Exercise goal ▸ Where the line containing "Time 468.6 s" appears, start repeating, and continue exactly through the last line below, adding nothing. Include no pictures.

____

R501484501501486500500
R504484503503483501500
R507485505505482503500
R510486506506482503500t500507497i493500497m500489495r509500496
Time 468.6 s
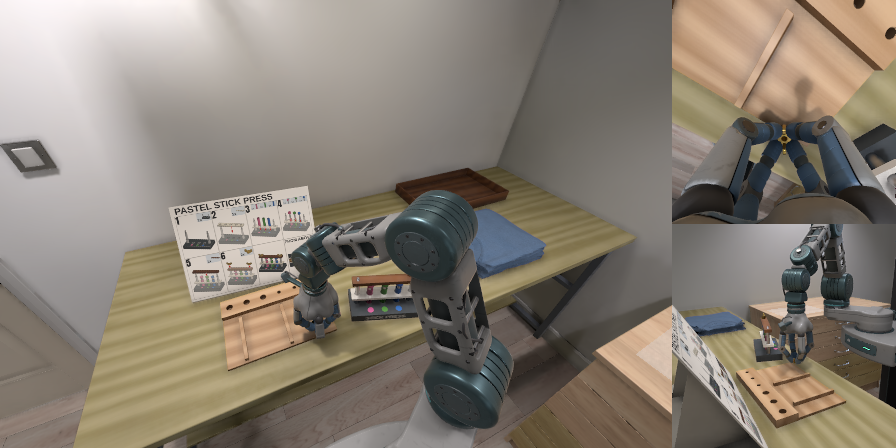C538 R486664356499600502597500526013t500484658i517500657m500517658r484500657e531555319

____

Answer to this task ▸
Time 468.6 s
C538 R486664356499600502597500526013t500484658i517500657m500517658r484500657e531555319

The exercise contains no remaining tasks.